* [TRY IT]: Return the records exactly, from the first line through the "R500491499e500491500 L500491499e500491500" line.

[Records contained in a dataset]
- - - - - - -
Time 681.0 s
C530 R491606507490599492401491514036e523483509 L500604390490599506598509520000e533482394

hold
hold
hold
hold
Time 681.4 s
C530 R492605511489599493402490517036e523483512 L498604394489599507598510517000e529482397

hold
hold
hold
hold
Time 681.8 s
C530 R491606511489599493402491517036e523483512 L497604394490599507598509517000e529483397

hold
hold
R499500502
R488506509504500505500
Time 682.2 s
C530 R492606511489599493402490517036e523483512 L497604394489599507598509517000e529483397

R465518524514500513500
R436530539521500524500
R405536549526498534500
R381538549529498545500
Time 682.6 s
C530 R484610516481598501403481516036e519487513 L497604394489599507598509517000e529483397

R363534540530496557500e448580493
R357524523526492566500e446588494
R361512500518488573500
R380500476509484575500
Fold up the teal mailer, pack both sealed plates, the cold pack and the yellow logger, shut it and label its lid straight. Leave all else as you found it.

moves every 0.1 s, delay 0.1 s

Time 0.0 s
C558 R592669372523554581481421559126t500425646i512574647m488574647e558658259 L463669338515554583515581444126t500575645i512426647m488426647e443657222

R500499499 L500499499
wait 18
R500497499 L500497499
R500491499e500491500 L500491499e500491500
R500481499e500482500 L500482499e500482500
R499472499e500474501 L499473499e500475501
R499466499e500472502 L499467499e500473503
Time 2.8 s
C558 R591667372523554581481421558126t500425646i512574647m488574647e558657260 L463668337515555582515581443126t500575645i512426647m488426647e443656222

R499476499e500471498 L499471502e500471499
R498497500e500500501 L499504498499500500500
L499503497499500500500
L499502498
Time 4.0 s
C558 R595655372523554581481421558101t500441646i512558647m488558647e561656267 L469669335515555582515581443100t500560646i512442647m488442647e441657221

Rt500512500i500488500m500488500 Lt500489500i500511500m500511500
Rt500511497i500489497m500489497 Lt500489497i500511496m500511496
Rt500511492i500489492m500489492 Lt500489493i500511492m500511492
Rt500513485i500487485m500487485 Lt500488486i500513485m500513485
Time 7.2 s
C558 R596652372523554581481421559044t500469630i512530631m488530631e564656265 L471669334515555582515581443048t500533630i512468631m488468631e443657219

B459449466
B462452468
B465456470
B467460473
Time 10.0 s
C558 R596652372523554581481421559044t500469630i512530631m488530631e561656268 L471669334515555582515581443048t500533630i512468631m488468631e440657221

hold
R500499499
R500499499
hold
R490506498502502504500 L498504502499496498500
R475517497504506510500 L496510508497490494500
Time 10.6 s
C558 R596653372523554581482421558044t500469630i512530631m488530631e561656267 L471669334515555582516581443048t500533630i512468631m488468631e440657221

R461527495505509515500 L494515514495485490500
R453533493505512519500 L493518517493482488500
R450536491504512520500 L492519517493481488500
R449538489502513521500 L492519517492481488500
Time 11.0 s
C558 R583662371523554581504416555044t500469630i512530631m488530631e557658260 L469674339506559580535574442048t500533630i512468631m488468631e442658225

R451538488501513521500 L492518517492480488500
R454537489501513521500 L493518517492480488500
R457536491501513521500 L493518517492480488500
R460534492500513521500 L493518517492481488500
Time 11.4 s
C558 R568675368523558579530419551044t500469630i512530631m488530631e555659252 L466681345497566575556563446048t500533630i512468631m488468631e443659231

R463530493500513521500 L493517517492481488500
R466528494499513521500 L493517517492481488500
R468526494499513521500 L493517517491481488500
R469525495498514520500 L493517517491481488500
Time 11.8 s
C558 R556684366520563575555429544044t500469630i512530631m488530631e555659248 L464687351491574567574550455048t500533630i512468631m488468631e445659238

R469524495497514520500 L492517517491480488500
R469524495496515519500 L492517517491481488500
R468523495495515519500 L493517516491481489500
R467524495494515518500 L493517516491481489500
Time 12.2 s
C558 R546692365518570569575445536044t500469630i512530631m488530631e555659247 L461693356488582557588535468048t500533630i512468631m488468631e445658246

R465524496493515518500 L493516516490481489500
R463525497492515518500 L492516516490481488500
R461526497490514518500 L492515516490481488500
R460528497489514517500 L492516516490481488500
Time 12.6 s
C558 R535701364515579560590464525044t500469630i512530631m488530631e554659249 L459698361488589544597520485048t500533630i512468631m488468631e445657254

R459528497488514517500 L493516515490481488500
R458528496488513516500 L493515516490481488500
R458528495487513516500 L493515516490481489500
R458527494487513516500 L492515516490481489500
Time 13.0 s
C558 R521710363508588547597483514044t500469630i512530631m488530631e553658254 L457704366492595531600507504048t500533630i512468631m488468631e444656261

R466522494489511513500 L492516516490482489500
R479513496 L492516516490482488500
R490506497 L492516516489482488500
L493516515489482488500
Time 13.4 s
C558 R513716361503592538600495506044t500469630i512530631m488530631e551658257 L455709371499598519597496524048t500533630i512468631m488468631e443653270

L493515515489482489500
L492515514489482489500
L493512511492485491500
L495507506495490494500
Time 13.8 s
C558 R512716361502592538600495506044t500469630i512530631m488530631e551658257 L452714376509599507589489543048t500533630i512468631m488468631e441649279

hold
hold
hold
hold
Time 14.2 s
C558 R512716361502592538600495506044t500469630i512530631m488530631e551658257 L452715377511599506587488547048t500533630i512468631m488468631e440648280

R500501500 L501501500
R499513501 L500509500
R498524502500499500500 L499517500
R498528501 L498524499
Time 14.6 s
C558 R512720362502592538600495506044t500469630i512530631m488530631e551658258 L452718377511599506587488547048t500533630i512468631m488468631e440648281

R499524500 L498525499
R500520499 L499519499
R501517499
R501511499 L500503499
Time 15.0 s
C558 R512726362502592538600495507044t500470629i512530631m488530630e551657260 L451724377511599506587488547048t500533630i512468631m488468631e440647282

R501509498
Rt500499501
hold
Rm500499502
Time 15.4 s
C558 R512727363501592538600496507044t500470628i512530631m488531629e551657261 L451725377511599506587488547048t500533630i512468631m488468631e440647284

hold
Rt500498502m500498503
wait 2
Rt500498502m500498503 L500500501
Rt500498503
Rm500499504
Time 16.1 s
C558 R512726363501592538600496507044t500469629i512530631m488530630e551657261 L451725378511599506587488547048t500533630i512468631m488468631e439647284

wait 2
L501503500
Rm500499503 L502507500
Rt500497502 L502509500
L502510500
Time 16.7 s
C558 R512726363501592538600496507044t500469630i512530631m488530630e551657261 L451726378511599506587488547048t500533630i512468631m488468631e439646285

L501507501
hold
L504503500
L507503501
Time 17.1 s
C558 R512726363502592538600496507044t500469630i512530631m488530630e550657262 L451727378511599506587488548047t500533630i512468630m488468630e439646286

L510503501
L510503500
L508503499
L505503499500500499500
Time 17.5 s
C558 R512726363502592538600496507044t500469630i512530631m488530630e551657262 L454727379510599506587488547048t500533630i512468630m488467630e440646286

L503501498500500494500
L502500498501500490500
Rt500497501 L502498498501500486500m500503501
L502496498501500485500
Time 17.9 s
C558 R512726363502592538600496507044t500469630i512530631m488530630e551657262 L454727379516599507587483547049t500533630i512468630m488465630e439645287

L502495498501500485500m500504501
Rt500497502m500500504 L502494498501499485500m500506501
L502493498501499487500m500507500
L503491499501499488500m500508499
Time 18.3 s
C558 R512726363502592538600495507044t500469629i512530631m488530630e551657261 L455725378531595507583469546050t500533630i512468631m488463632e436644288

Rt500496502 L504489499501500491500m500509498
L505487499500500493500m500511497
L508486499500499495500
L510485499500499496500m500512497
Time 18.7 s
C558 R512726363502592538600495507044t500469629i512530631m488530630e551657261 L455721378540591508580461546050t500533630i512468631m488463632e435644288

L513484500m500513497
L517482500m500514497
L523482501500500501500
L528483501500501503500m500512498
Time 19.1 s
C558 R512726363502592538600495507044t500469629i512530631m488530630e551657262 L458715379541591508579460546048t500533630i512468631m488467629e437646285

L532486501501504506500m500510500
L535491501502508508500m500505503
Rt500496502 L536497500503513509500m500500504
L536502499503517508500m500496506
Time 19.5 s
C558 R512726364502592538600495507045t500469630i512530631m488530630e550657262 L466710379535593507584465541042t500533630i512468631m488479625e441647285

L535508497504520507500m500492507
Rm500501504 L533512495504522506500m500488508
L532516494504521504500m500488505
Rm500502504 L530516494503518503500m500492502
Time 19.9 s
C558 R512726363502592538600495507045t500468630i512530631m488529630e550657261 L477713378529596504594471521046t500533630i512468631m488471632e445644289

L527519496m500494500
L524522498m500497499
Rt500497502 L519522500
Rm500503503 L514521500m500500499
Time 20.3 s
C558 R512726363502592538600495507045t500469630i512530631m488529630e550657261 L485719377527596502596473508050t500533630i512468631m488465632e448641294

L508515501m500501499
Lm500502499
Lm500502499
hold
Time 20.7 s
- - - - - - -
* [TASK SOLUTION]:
Time 681.0 s
C530 R491606507490599492401491514036e523483509 L500604390490599506598509520000e533482394

hold
hold
hold
hold
Time 681.4 s
C530 R492605511489599493402490517036e523483512 L498604394489599507598510517000e529482397

hold
hold
hold
hold
Time 681.8 s
C530 R491606511489599493402491517036e523483512 L497604394490599507598509517000e529483397

hold
hold
R499500502
R488506509504500505500
Time 682.2 s
C530 R492606511489599493402490517036e523483512 L497604394489599507598509517000e529483397

R465518524514500513500
R436530539521500524500
R405536549526498534500
R381538549529498545500
Time 682.6 s
C530 R484610516481598501403481516036e519487513 L497604394489599507598509517000e529483397

R363534540530496557500e448580493
R357524523526492566500e446588494
R361512500518488573500
R380500476509484575500
Fold up the teal mailer, pack both sealed plates, the cold pack and the yellow logger, shut it and label its lid straight. Leave all else as you found it.

moves every 0.1 s, delay 0.1 s

Time 0.0 s
C558 R592669372523554581481421559126t500425646i512574647m488574647e558658259 L463669338515554583515581444126t500575645i512426647m488426647e443657222

R500499499 L500499499
wait 18
R500497499 L500497499
R500491499e500491500 L500491499e500491500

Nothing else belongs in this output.